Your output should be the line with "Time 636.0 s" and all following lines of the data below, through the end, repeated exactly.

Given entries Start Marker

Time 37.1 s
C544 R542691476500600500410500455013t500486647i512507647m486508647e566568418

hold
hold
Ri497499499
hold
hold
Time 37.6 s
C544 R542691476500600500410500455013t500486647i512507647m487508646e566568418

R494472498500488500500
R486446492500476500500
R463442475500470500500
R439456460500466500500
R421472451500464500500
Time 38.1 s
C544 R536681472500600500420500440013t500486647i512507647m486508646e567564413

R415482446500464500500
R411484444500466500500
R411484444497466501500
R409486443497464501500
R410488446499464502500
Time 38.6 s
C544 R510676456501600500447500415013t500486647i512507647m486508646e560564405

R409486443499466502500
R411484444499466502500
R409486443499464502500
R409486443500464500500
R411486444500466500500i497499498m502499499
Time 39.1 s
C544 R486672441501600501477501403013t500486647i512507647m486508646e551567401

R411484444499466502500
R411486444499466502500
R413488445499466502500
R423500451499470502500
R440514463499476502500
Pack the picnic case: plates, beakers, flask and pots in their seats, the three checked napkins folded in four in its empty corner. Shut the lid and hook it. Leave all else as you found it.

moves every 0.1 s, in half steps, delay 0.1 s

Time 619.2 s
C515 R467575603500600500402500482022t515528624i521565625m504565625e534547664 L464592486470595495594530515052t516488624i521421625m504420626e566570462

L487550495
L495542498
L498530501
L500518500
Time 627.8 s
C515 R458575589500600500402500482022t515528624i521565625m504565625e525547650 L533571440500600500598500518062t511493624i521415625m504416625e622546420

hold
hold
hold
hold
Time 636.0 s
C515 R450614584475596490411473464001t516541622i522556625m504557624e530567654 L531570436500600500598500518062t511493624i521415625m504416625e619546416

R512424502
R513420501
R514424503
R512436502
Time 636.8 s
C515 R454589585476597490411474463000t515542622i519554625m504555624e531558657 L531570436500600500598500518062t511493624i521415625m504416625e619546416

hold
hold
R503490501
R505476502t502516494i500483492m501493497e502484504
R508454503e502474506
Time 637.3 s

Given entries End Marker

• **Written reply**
Time 636.0 s
C515 R450614584475596490411473464001t516541622i522556625m504557624e530567654 L531570436500600500598500518062t511493624i521415625m504416625e619546416

R512424502
R513420501
R514424503
R512436502
Time 636.8 s
C515 R454589585476597490411474463000t515542622i519554625m504555624e531558657 L531570436500600500598500518062t511493624i521415625m504416625e619546416

hold
hold
R503490501
R505476502t502516494i500483492m501493497e502484504
R508454503e502474506
Time 637.3 s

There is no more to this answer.